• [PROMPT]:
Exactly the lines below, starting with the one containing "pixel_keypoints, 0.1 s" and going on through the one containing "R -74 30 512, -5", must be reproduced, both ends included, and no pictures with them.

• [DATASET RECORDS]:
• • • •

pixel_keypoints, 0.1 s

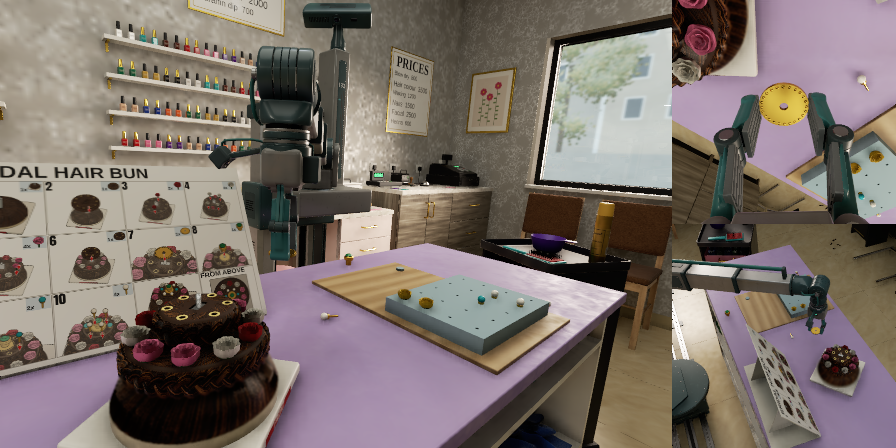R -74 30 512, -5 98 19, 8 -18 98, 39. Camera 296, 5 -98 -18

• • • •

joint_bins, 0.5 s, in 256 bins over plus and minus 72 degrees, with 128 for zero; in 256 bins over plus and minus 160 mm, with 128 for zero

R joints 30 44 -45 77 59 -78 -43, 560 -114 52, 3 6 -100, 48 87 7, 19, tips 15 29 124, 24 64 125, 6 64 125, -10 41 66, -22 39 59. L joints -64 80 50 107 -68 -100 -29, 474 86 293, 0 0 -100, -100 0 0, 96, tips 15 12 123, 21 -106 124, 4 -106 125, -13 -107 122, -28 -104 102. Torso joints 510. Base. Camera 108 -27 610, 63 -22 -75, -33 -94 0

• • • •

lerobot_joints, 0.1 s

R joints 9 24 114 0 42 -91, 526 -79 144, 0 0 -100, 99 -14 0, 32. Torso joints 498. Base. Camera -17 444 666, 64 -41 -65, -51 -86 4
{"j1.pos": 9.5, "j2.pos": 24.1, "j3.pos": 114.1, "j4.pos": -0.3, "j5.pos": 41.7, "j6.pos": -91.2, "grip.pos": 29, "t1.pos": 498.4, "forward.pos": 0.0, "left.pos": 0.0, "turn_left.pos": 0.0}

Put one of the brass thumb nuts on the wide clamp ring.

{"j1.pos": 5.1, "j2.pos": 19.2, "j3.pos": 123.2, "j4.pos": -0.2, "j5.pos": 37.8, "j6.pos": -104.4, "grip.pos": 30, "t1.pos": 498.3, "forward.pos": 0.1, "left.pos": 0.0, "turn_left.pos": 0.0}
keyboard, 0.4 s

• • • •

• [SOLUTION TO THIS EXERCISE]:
pixel_keypoints, 0.1 s

R -74 30 512, -5 98 19, 8 -18 98, 39. Camera 296, 5 -98 -18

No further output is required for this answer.